Она взяла ридикюль и зонтик от солнца. Не забыла положить в ридикюль телеграмму. Телеграмму получили вчера.
— С голоду не падай, пообедать приходи, — притворно ворчливо сказала мать.
До урока оставалось полчаса. Идти недалеко. «Прогуляюсь», — решила Надежда Константиновна. Она старалась больше ходить, особенно в утренние часы, когда жара терпима. Ходьба успокаивала её, она нервничала последние дни, жила ожиданиями, подгоняла время, а оно еле тащилось и никогда не казалось таким ненужным и тягостно долгим, хотя всё было заполнено делом — кружком, книгами, необходимыми встречами и вот этим уроком. Урок был летний, то есть временный, но у неё уже было приглашение на постоянный в семью тоже богатых уфимских купцов, — этот урок ей передавала одна знакомая ссыльная, у которой к осени кончался срок ссылки. И переводы были, так что заработок обещал быть на зиму приличный.

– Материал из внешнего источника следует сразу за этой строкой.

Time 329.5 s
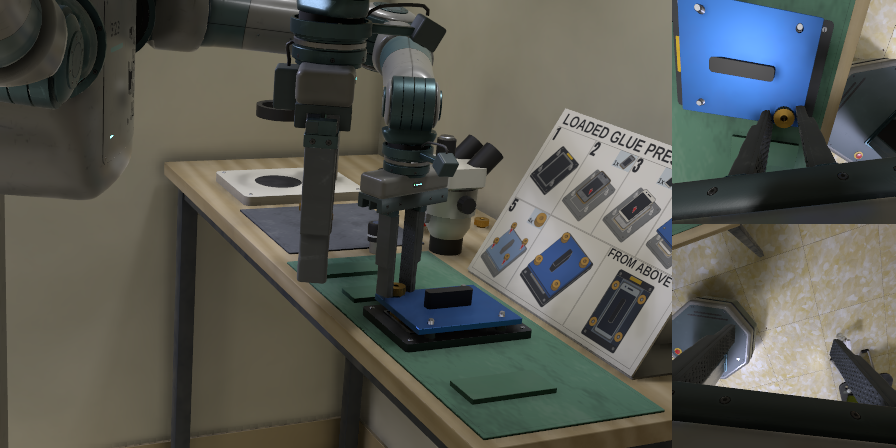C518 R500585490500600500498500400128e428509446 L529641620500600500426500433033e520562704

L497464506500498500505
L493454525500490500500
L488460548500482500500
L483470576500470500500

«Завтра, послезавтра, послепослезавтра Пять дней. Как ещё долго. Да нет, что я, совсем недолго, всего пять дней, только пять дней! — повторяла про себя Надежда Константиновна, идя теневой стороной, постукивая зонтиком о тротуар. — Вторник, среда, четверг, пятница Ну, не буду больше считать. Буду думать о другом. Буду думать об Игнатке».